Dr. Giulia Rossetto, Post-Doc researcher at the Austrian Academy of Sciences. Damianos Kasotakis

GR: I studied Classics in Italy, at the University of Padua and the Galilean School of Higher Education (http://www.unipd-scuolagalileiana.it/en/), and I was immediately fascinated by the study of Greek papyri: fragmentary documents written in a way that is at first sight incomprehensible. I encountered them for the first time through courses of Greek philology and Greek palaeography. In order to better understand how to work on such texts, I attended extra training courses of papyrology in Florence, Lecce, Bologna and Würzburg.
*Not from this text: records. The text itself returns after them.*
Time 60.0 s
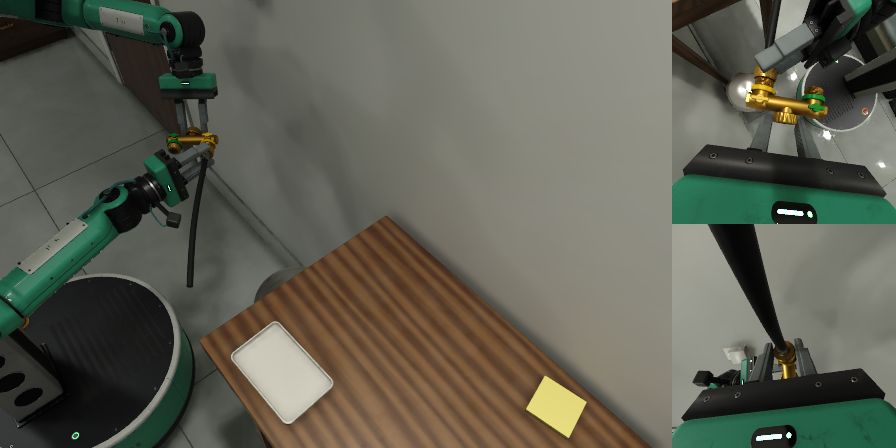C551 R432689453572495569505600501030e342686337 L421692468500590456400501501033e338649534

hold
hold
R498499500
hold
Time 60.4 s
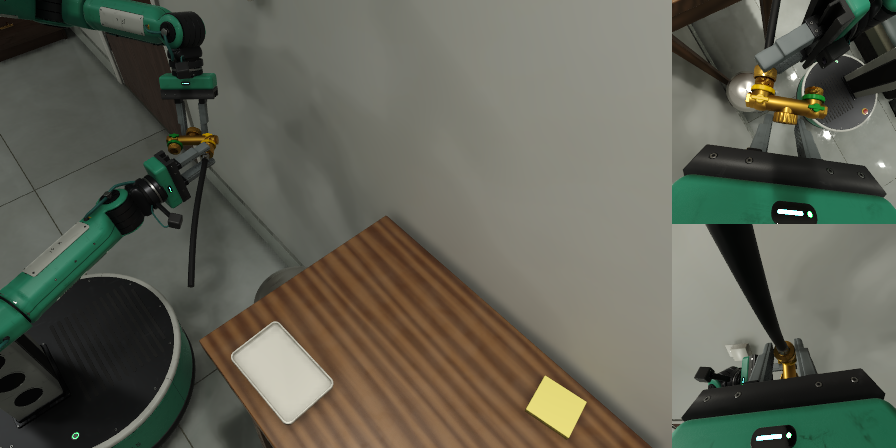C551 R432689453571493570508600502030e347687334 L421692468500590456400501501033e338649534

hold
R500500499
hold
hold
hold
Then, towards the end of my Master degree studies I moved to Vienna for an Erasmus stay. During that stay, I learned about a project in cooperation with the Department of Byzantine Studies of the University of Vienna: the Sinai Palimpsests Project (http://sinaipalimpsests.org/) of St. Catherine’s Monastery, the Early Manuscripts Electronic Library (EMEL) and the University of California Los Angeles (UCLA). The project was devoted to the recovery – by means of the most advanced technologies (multi spectral imaging and batch or supervised image processing) – of erased texts from a number of palimpsest manuscripts preserved in the middle of the desert: in the 6th century Monastery of St. Catherine (Sinai). Palimpsests are medieval books whose parchment leaves come from older parchment books, the text of which had been thoroughly erased. I soon realized that it was not only papyri that were fragmentary. Captivated by this project (which I had the delightful opportunity to join), I decided to remain in Vienna for my PhD. I am still in Vienna, currently as post-doc researcher at the Austrian Academy of Sciences, leading my own project.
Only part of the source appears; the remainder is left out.